Contained OPEX, low provisioning boost profitability

NII grew by a modest pace of 3.7% YoY due to weak interest income which declined by -1.4% YoY. Interest cost declined by -4.8% YoY which provided support to NII. NIM was reported at 2.9% in Q1FY22. Low C/D at 65.4% and pressure on yield impacted margin. Other income grew by 24.3% YoY on strong treasury gains. C/I ratio improved to 51.9% in Q1FY22 v/s 54.5% in Q4FY21 due to contained OPEX. Provisioning declined by -19.6% YoY which provided boost to profitability. Net profit grew by 55.2% YoY and 0.8% QoQ to Rs6,504 cr in Q1FY22

 

Credit growth improves led by retail segment

Gross advances grew by 5.8% in Q1FY22 (4.8% in Q4FY21) led by strong expansion in retail credit at 16.5% YoY. Within retail segment, home loans grew by 11% YoY, auto at 5.8% YoY and other retail at 31% YoY. SME grew by 2.0% YoY, agri at 2.5% YoY while corporate credit declined by -2.3% YoY. Deposits grew by 8.8% YoY and CASA ratio stood at 46%.

 

Valuation and View

Advances growth picked up 5.8% YoY driven by strong retail credit growth. Underlying demand in retail segment remained strong, while corporate credit growth is also expected to pick up on account of improved capacity level and likely strong pipeline of corporate proposals. As CoF stabilizes at lower level, pick-up in advances growth to boost NIM. Higher slippage was on expected lines as collection efficiency was impacted by Covid 2nd wave.

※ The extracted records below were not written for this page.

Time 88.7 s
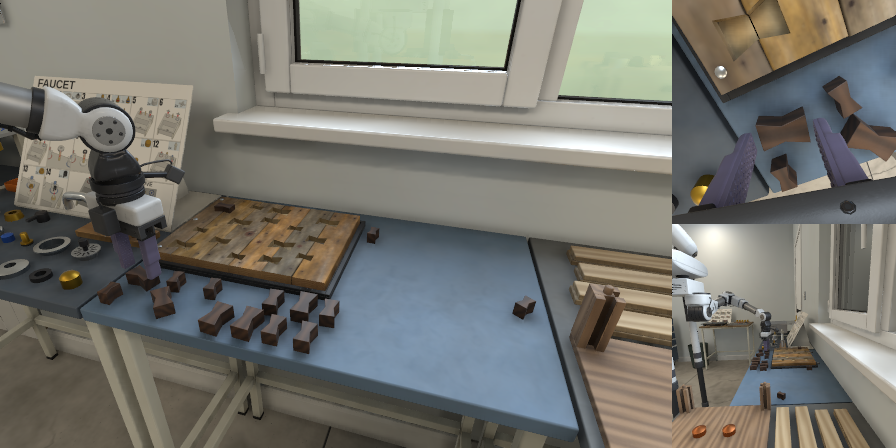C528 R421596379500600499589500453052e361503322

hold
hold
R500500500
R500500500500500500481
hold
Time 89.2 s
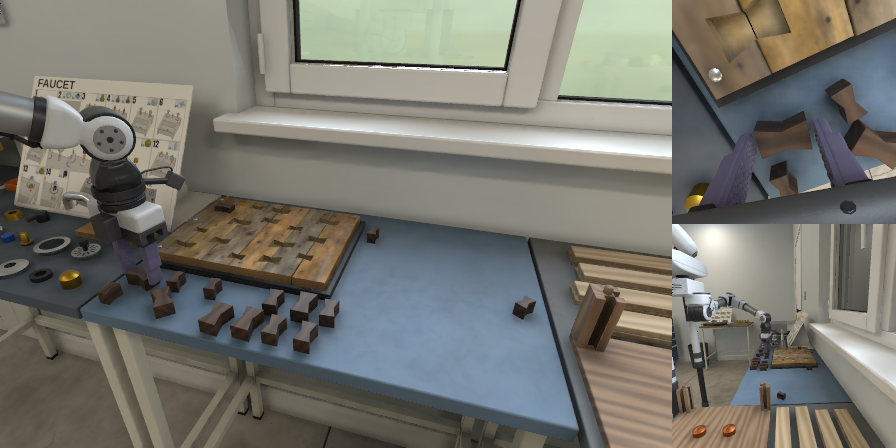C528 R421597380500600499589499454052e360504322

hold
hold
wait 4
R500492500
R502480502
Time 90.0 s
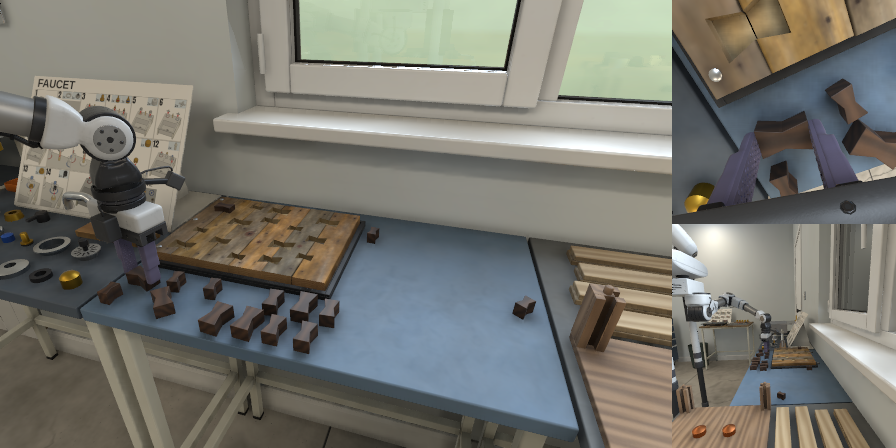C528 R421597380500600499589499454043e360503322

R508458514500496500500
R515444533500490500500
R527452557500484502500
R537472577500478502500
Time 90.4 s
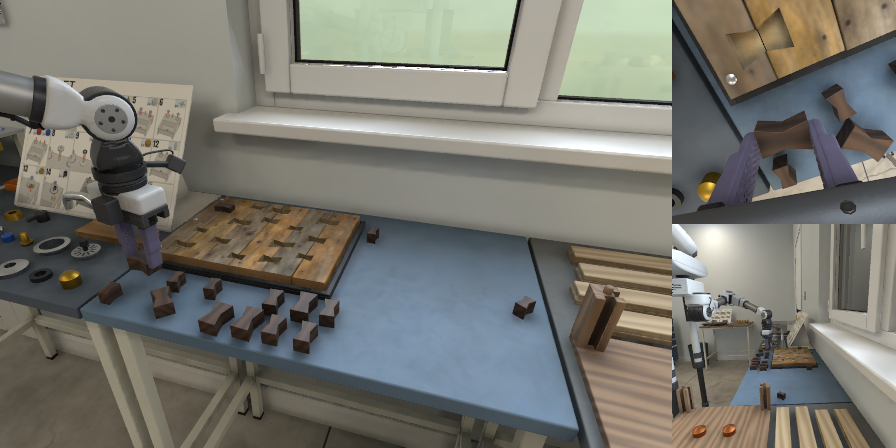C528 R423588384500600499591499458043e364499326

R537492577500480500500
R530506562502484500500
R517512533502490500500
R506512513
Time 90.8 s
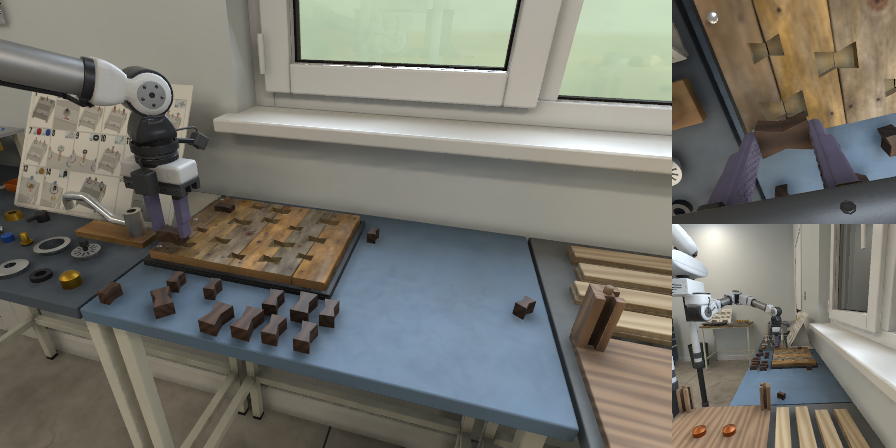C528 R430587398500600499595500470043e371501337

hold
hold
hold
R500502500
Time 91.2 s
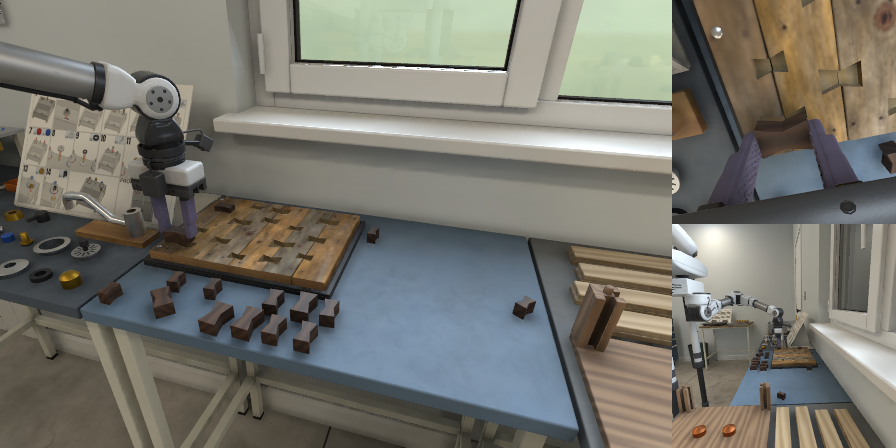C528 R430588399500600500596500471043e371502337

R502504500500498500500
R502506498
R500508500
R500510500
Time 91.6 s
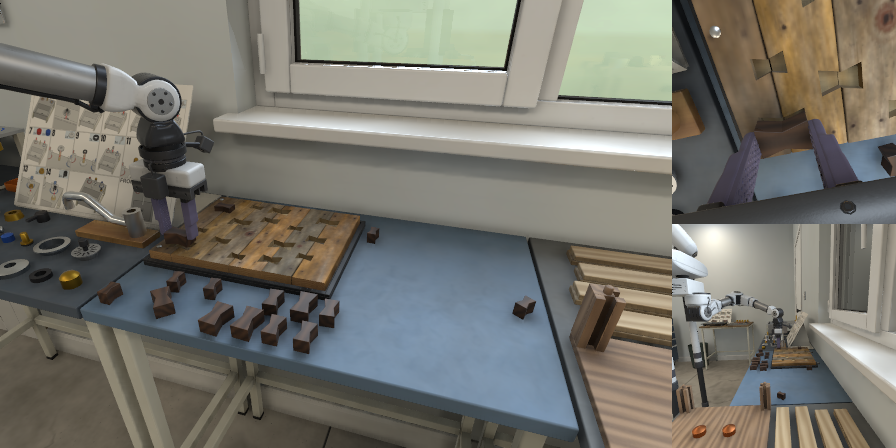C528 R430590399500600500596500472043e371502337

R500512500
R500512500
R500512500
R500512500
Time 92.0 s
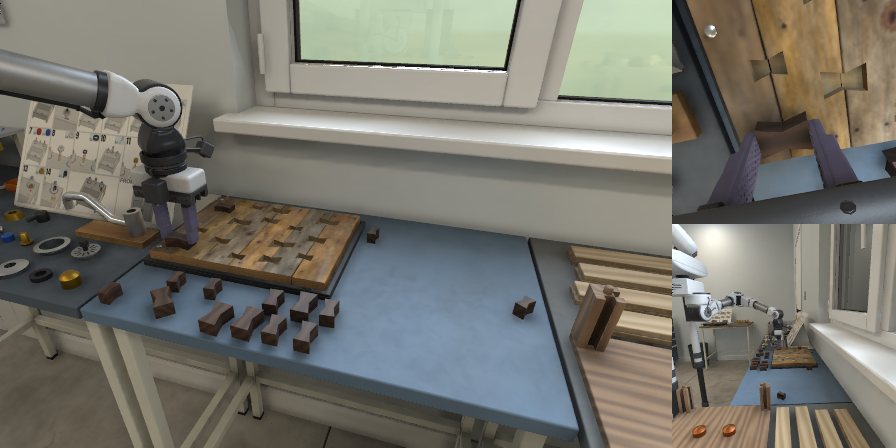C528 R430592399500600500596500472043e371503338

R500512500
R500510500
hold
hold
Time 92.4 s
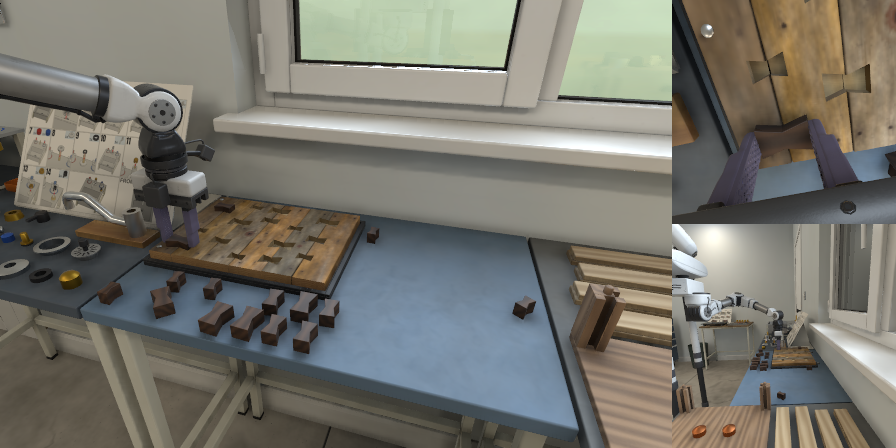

Though recovery has been remained strong in Q2 with easing of economic restrictions. Profitability is expected to remain strong with contained credit cost and pick up in credit cost. We maintain ‘Buy’ rating on stock with revised target price of Rs535. Standalone business is valued at Rs 360 derived at P/ABV1.15xFY23E, while subsidiaries are valued at Rs175.